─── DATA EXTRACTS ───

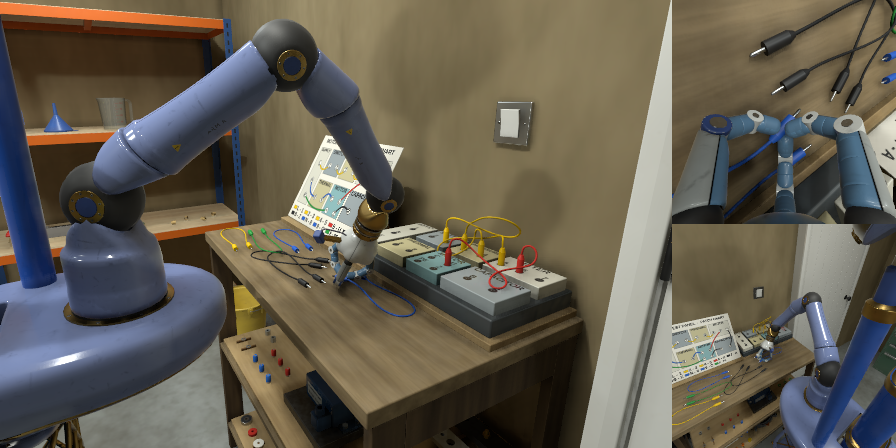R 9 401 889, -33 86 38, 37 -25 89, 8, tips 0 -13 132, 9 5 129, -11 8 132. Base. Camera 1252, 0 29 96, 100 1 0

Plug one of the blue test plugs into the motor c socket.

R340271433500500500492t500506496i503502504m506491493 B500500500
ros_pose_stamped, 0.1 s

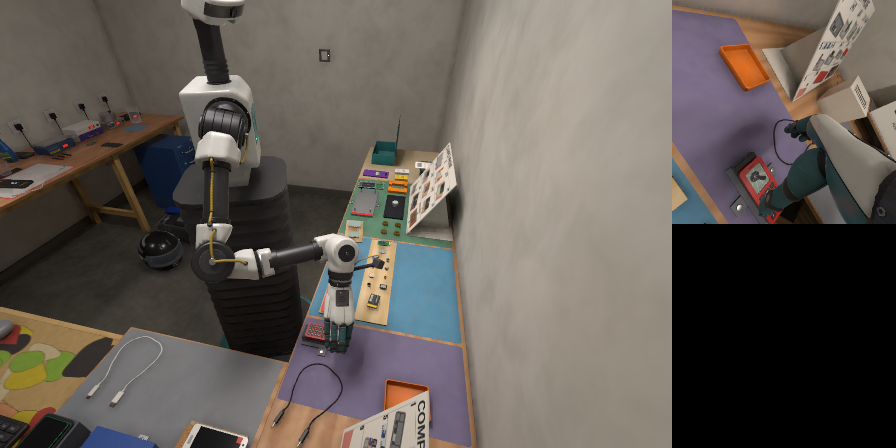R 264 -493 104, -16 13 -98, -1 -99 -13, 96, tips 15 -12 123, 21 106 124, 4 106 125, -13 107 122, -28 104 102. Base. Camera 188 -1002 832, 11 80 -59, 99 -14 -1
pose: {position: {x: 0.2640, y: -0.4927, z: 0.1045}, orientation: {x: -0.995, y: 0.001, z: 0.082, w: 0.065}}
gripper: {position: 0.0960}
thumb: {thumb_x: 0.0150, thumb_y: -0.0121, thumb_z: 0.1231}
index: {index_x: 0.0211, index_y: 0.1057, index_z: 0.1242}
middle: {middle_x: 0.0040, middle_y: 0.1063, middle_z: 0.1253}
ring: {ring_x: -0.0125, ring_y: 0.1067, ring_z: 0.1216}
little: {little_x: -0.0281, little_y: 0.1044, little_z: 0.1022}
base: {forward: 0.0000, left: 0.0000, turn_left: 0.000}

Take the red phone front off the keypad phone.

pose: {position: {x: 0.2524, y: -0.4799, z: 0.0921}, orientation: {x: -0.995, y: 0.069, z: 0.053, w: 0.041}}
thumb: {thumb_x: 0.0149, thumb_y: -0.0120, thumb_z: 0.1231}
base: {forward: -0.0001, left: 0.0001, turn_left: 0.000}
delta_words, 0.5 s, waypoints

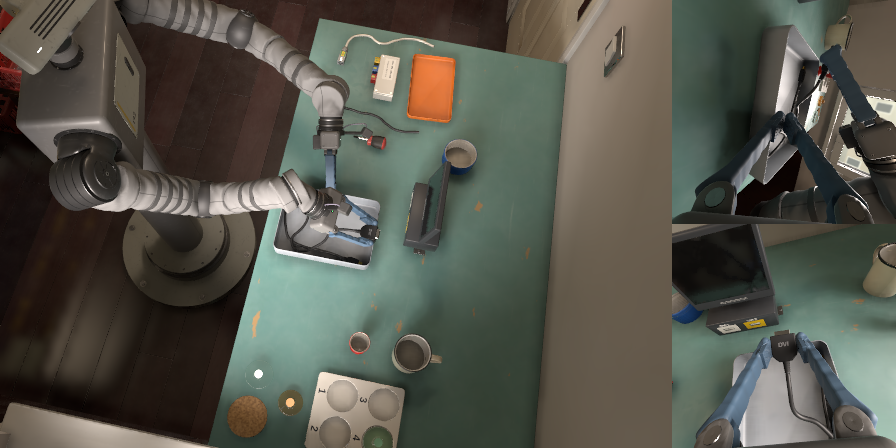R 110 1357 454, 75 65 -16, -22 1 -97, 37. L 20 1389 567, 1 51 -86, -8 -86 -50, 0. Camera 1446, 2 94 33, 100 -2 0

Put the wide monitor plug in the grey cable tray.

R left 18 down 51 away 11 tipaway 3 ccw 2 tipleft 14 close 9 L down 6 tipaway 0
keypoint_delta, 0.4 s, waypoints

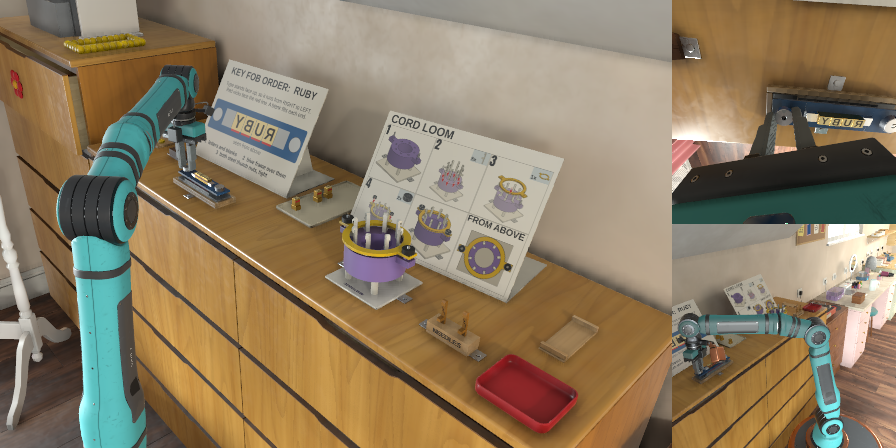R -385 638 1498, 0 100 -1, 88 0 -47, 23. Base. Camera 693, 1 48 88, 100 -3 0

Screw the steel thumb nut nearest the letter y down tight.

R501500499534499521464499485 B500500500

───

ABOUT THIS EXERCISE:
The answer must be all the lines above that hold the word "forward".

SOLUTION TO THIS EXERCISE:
base: {forward: 0.0000, left: 0.0000, turn_left: 0.000}
base: {forward: -0.0001, left: 0.0001, turn_left: 0.000}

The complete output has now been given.